Après les révélations du Monde, plusieurs avocats se sont émus des méthodes employées par les juges, dénonçant des "atteintes graves et répétées" au secret professionnel. Selon les magistrats, la validité de ces écoutes peut facilement se justifier. Le procureur national financier Eliane Houlette, qui diligente l'enquête sur le trafic d'influence, argumente : "Elles ont eu lieu à travers une ligne téléphonique ouverte sous un faux nom et au surplus sont de nature à faire présumer la participation de l'avocat concerné à une infraction." Il apparaît donc que les juges n'ont pas violé les droits de Nicolas Sarkozy et de son avocat.

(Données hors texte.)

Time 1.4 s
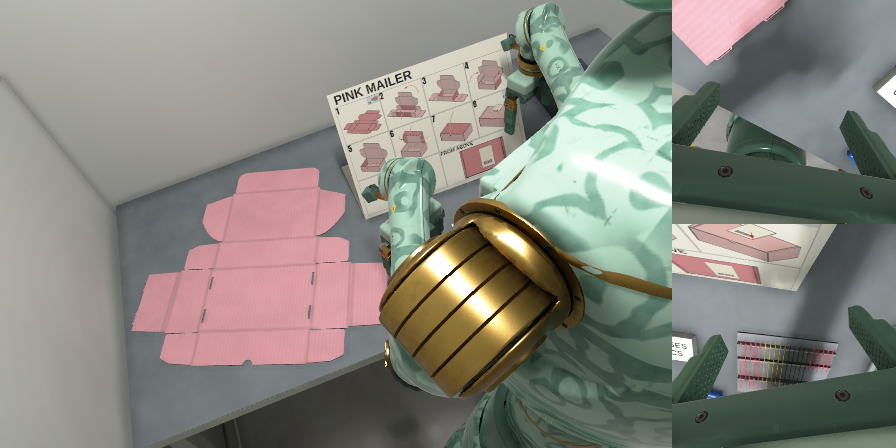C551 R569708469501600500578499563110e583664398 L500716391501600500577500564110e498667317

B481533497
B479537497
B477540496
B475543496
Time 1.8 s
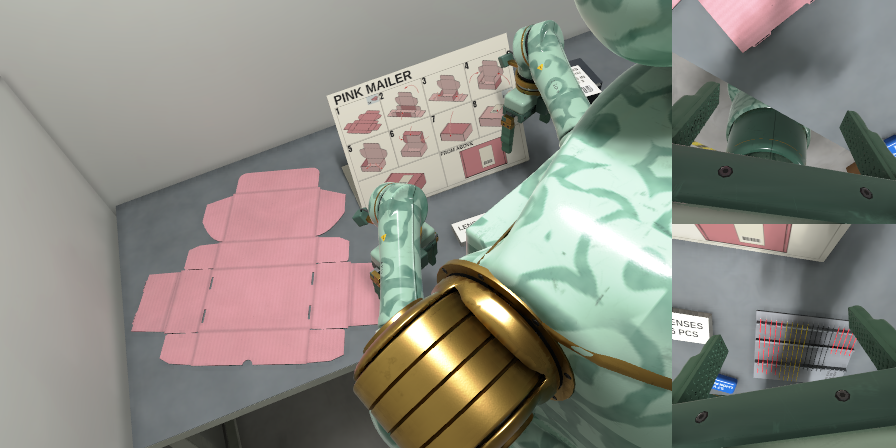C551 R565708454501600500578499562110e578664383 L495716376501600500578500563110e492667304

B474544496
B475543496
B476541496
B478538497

L'opposition évoque pourtant un "scandale d'Etat" et une "tentative de décrédibiliser, de déstabiliser" l'ancien président, selon les mots de Nathalie Kosciusko-Morizet. L'exécutif a-t-il commandité cette enquête pour affaiblir Sarkozy ? Rien ne permet de l'affirmer. Le gouvernement a répété à l'envi qu'il avait laissé la justice travailler de manière indépendante, au point d'affirmer qu'il n'était au courant de rien avant les révélations de la presse.

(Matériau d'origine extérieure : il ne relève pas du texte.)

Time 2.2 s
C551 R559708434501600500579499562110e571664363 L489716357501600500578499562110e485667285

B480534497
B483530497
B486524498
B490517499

A quel moment le gouvernement est mis au courant ?
Comme le veut le circuit décrit par Le Figaro, le procureur général a transmis l'information à Christiane Taubira fin février. La ministre a remonté l'information de la mise sur écoute auprès de Matignon, comme l'a confirmé Jean-Marc Ayrault mardi soir. En revanche, la garde des Sceaux assure qu'elle n'a alerté ni le ministre de l'Intérieur, ni le président de la République. Manuel Valls a martelé à plusieurs reprises qu'il avait découvert cette affaire dans la presse, même si plusieurs professionnels s'étonnent du fait que le "premier flic" de France ait pu ignorer ces écoutes.
Quant à François Hollande, il serait au courant seulement depuis le 4 mars, à l'occasion de perquisitions menées par la justice, selon le Parisien. "Je crois que cette information est juste", a d'ailleurs lâché le ministre de l'Intérieur sur RTL. Le gouvernement cherche à prouver à tout prix qu'il n'est pas impliqué dans ce dossier, au risque de créer une certaine cacophonie dans la communication gouvernementale.

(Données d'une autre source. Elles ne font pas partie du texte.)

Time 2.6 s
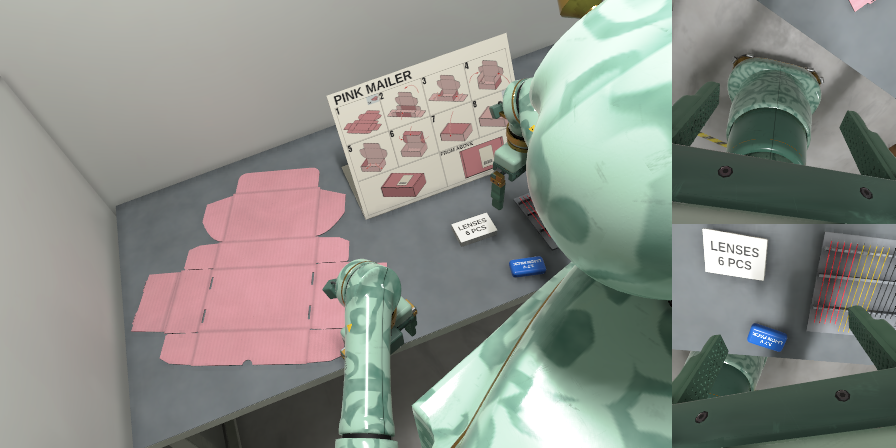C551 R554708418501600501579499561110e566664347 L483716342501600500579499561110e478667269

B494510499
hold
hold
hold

Que savait Christiane Taubira ?
Les conversations suspectes entre Nicolas Sarkozy et son avocat ont été interceptées entre le 28 janvier et le 11 février, il y a plus d'un mois. Dans un premier temps, la ministre de la Justice, Christiane Taubira, affirme, sur TF1 le 10 mars, qu'elle n'était pas au courant de la mise sur écoute de Nicolas Sarkozy. Deux jours plus tard, en conférence de presse, elle évoque un "malentendu". Elle savait pour les écoutes depuis le 28 février, mais ne connaissait pas "la date, la durée et le contenu des écoutes."
Pour appuyer sa démonstration, elle agite deux courriers rédigés dans le but d'informer le ministère de la Justice. Problème pour la ministre, ces documents apportent des informations sur le contenu des écoutes. Ils révèlent aussi que Christiane Taubira était "régulièrement" mise au courant sur le dossier dit des "financements libyens". Mais la garde des Sceaux ne désarme pas. Dans un entretien au Monde jeudi, elle réaffirme sa bonne foi et tente de désamorcer les soupçons de manipulation politique sous-entendue par la droite. En attendant, les explications confuses de Christiane Taubira ont permis au camp Sarkozy de détourner l'attention du dossier de "trafic d'influence".